A year later, Wilson, 52, decided to try a gluten-free diet after years of worsening stomach problems.

"I also had chronic fatigue. Within 10 or 15 minutes of eating gluten, I would fall asleep," she said.

When it got bad, she said, she would just skip meals instead of risking stomach upset again.

At this point, 25 family members have been diagnosed with celiac disease, including both parents and all but one of her seven siblings.

Wilson is now very selective about what she eats.

"I'm so careful because not every celiac gets as sick as I do," she said. "I bring my food everywhere I go. I will not eat if I have nothing gluten-free to eat."

Kurth was 5 years old in 1937. He was anemic, had chronic diarrhea and no diagnosis.

A visiting German doctor may have saved his life with a then-unusual diagnosis, at least for this country: "celiac sprue."

"He recommended a diet of liver, bananas and cottage cheese," Kurth said. "This regimen lasted for two years."

Kurth also took folic acid for anemia. It worked — for a while.

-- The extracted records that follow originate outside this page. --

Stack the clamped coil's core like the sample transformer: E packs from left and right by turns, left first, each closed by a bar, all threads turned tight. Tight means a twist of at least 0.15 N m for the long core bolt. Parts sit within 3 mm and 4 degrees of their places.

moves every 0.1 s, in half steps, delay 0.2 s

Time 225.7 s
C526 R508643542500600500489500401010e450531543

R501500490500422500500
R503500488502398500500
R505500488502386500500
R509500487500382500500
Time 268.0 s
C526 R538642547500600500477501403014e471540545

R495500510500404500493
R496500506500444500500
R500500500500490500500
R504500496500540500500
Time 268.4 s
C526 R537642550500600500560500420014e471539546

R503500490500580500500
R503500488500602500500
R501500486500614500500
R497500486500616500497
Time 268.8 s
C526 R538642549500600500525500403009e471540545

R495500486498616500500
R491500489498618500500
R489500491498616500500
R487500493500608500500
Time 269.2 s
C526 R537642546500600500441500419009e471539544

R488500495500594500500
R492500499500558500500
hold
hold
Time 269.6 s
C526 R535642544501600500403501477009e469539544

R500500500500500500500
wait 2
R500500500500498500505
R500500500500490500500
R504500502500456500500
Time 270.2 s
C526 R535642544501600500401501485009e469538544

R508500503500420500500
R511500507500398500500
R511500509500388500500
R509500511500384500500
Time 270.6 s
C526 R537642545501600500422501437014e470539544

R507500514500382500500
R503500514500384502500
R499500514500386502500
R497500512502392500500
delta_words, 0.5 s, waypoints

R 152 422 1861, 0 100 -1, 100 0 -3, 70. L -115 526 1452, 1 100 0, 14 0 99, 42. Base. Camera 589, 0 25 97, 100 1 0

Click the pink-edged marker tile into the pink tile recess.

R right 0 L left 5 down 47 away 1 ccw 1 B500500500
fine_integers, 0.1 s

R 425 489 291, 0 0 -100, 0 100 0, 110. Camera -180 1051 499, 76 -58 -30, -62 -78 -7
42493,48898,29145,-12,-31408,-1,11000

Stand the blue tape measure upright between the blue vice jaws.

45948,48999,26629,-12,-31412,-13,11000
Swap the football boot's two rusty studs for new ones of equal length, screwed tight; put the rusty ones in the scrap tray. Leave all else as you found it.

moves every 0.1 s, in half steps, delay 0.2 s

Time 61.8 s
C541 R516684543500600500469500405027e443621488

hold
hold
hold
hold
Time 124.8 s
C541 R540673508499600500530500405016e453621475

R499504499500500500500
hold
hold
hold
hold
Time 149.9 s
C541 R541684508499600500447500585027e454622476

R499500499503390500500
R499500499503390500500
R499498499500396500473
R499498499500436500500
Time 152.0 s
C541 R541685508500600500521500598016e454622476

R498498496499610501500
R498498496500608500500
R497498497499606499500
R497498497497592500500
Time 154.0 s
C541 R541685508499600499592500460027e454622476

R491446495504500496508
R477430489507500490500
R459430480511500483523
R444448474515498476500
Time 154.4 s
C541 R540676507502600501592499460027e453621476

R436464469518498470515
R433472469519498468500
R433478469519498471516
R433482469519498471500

He didn't become extremely ill again until 10 years later. Then, the return of horrible diarrhea. His weight dropped from 128 pounds to 62 pounds.

"I was skin and bones," he said.

What saved him this time was not the insight of a doctor, but half a roll of toilet paper. He ate it alone in his hospital room at 2 a.m. after overhearing doctors talk about his dire situation.

Somehow, he said, eating the paper stopped the upset. His doctors called it a miracle, but Kurth had no idea how to protect himself from another bout.

In 1957, Kurth married his wife, Ann.

"I was eating casseroles and other foods. Some of it bothered me; some of it didn't," he said, explaining diarrhea was still a problem.

"Then I developed anemia again."

At age 32, it was a dietitian who passed on the words Kurth said have enabled him to live well since.

"She said, 'No more wheat, oats, barley or malt,' " Kurth said. The advice worked.

"Now, with the good Lord's permission, I'll be 76 on May 9."